Kfir arrives first, of course he does, arrives early in fact, as Jen knew he would, and she buzzes him up, and they hug, and “Love the shirt,” he says, she’s wearing her Climate Summer tee, a memento from their first campaign, “Still fits!” she says, and he follows her to the kitchen to chop veg while she spoons dips into bowls, they ask the usual questions, how are Lizzie and the boys, how’s Mel, has she popped the question yet; they make the usual complaints, the heat, the fascists, the halting pace of progress; she arranges three cheeses on a board and he slices the baguette and they carry the lot into her living room where, “Candlelight?” he asks.

“Candlelight,” she says. 

With his Zippo he goes from each to each.

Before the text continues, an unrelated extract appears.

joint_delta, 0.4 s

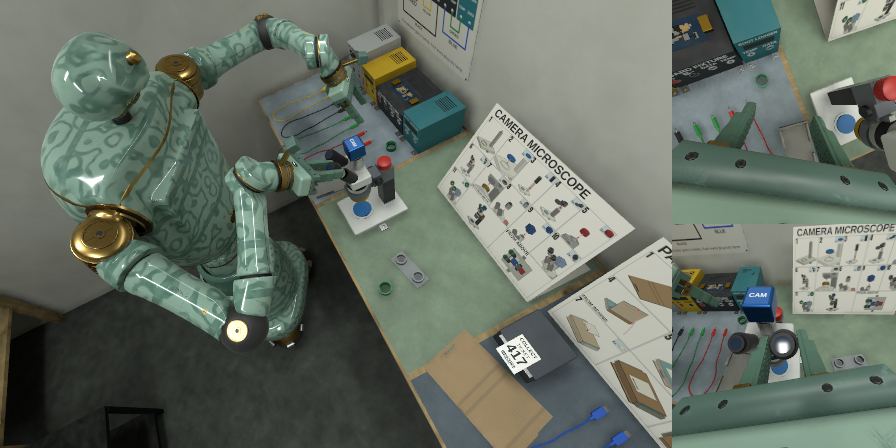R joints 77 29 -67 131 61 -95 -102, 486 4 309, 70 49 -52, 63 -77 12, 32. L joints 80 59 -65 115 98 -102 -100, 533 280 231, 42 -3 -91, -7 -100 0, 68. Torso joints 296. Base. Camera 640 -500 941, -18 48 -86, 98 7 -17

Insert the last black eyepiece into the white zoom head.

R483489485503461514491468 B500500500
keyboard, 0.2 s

All her tea lights and votives and tapers. It’s still light outside, in the city, but it won’t be for long. This will ease them into night. This will remind them of old times. 

She hands him a glass of the Lambrusco she’s opened, and they clink and drink, and he sits in the middle of the couch—which is the same couch they thrifted for the house on Snake Mountain, where they lived together their senior year, the year before they founded One Point Five; she’s had it reupholstered, but the feeling that it belongs to the group, that it belongs, even, to the movement, persists. Perhaps it’s the reason they’ve chosen her apartment for this meeting. Glass in hand, nothing left to prepare, she stands by the window and they wait.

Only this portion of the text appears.